It is necessary now to consider how far we are justified in supposing that affects and conative tendencies can be regarded as entering into the content of the unconscious. The nature of the suppressed experience, both on the sensori-motor and fully conscious levels, points to the great importance of feeling and affect as furnishing the immediate motives for suppression, while the experience which is suppressed, especially on the sensori-motor level, is predominantly of an affective kind. This would suggest that the content of the unconscious is made up of affective elements and conative tendencies together with sensory and intellectual experience associated therewith. There is little difficulty in conceiving that affective states and conative tendencies should be suppressed, and that they should nevertheless be ready to reappear and manifest themselves when the suitable occasion arises. It is more difficult to conceive them as parts of the content of the unconscious. It seems to be easier for us, or at any rate for most of us, to conceive the content of the unconscious in terms of intellectual elements such as the memories of my claustrophobic patient or of my own life [in] the upper storey. It is a question, however, whether it is not best to go the whole way and acknowledge that affective states and the [p. 37] impulses associated therewith may be elements in the content of the unconscious, and there is much in the more pathological aspects of suppression which can be most adequately expressed if it be assumed that affective processes are actively present in the unconscious.

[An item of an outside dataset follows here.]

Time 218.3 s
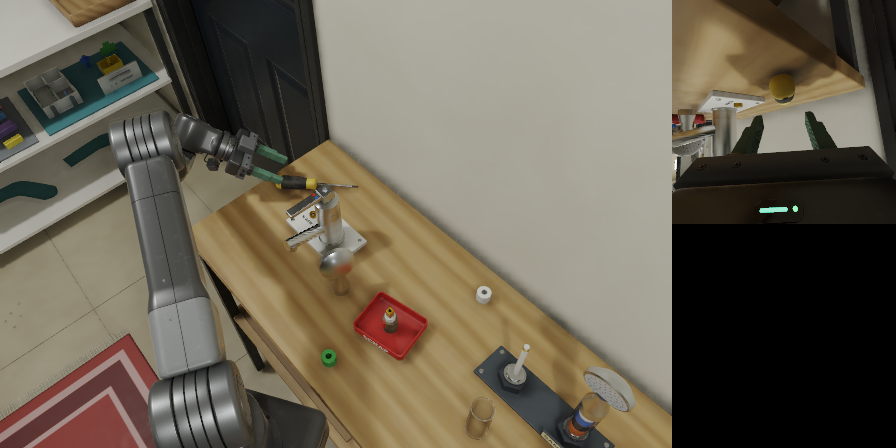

This subject is of great interest in that it brings us face to face with the unconscious "wish" of Freud. Many of those[1] who accept the main teachings of this writer are troubled by his use of the term "wish" as the basic element of his system of the unconscious. This term is definitely derived from the psychology of the conscious and it tends to convey much which is very doubtfully to be ascribed to those elements of the unconscious to which so potent a rôle is assigned in the Freudian psychology. It is of the utmost importance that we shall attain clear ideas concerning this fundamental aspect of the psychology of the unconscious. In attempting to deal with this matter it is an obvious task to consider the general character, of affective experience and of the conative trends associated with it.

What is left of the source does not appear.